Dubes Hasan Kleib menjelaskan bahwa Benny Wenda saat diselundupkan dalam pertemuan antara Pemerintah Vanuatu dengan KT HAM sempat menyampaikan satu buku berisi petisi tentang kemerdekaan Papua.

Padahal, pertemuan itu dilakukan dalam rangka pembahasan rekam jejak hak asasi manusia atau Universal Periodic Review (UPR) Vanuatu di Dewan HAM PBB.

"Yang menarik ketika kami berbicara dengan pihak KT HAM, mereka menyatakan bahwa yang diserahkan oleh Benny Wenda itu adalah sebuah buku yang menurut beliau ketika Benny Wenda sudah keluar, dia melihat buku itu tidak ditulis dalam bahasa Inggris dan dalam bahasa yang belum pernah beliau lihat, entah apakah itu bahasa Indonesia atau bukan," ujar Dubes Hasan.

Menurut dia, petisi yang dibawa dan diserahkan oleh Benny Wenda kepada KT HAM tidak hanya meragukan, namun juga buku berisi petisi tersebut ternyata merupakan salinan dari petisi tahun 2017. Hal itu disampaikan berdasarkan pengamatan tim staf KT HAM PBB yang hadir dalam pertemuan tersebut.

Wakil Tetap RI pun kembali menegaskan bahwa petisi kemerdekaan Papua yang disampaikan oleh Benny Wenda itu tentu tidak akan ditindaklanjuti oleh pihak KT HAM.

"KT HAM tidak memiliki mandat untuk menindaklanjuti petisi yang tidak ada kaitannya dengan masalah HAM. Kalau itu masalah politik tidak akan ditangani dan tidak akan ditindaklanjuti," ujar Dubes Hasan.

Sebelumnya, Pemerintah Indonesia mengecam keras langkah manipulatif Pemerintah Vanuatu yang mengelabui Komisioner Tinggi Hak Asasi Manusia PBB dengan menyusupkan anggota kelompok gerakan separatis Kemerdekaan Papua Barat Benny Wenda ke dalam delegasi Vanuatu.
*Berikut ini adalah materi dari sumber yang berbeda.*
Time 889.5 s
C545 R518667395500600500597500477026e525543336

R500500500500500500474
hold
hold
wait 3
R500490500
Menurut keterangan dari kantor KT HAM PBB, tanpa sepengetahuan kantor Komisioner Tinggi HAM, Benny Wenda dimasukkan dalam delegasi Vanuatu yang melakukan kunjungan kehormatan ke kantor KT HAM pada Jumat, 25 Januari 2019.
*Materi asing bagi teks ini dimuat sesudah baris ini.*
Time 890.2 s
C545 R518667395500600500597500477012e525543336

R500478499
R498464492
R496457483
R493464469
Kunjungan kehormatan itu dilakukan dalam rangka pembahasan rekam jejak hak asasi manusia atau Universal Periodic Review (UPR) Vanuatu di Dewan HAM PBB.

Pihak Kementerian Luar Negeri RI pun menjelaskan bahwa nama anggota kelompok gerakan separatis Kemerdekaan Papua Barat Benny Wenda sebenarnya tidak masuk dalam daftar resmi delegasi Vanuatu untuk UPR.       
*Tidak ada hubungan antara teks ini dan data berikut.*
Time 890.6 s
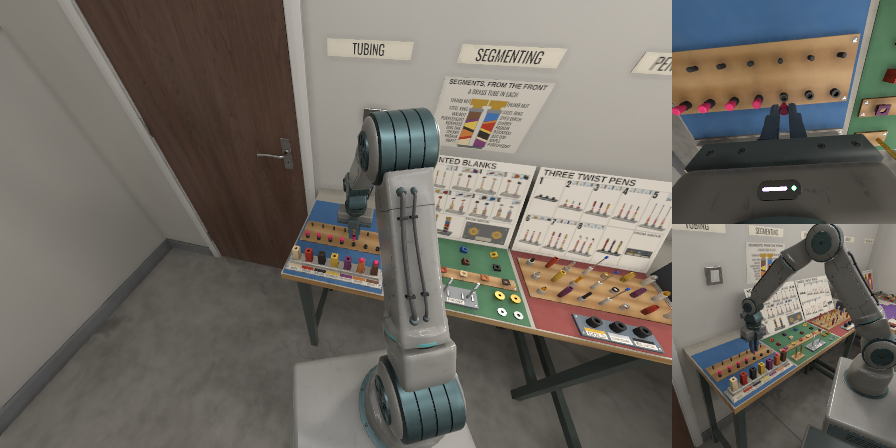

Karena itu, tindakan Pemerintah Vanuatu yang menyusupkan anggota separatis ke dalam delegasi negaranya merupakan tindakan yang sangat tidak terpuji, dan sangat tidak sesuai dengan prinsip-prinsip fundamental Piagam PBB.     

Tidak masuk delegasi resmi Vanuatu
Selain itu, Pemerintah Indonesia membantah pernyataan pemerintah Vanuatu bahwa Benny Wenda anggota kelompok gerakan separatis Kemerdekaan Papua Barat, masuk dalam daftar delegasi resmi Vanuatu saat bertemu dengan Komisioner Tinggi HAM PBB.

Wakil Tetap RI untuk PBB dan organisasi internasional lain di Jenewa, Duta Besar Hasan Kleib, dalam pesan singkatnya yang diterima di Jakarta pada Sabtu menegaskan bahwa nama Benny Wenda tidak masuk dalam delegasi resmi Vanuatu.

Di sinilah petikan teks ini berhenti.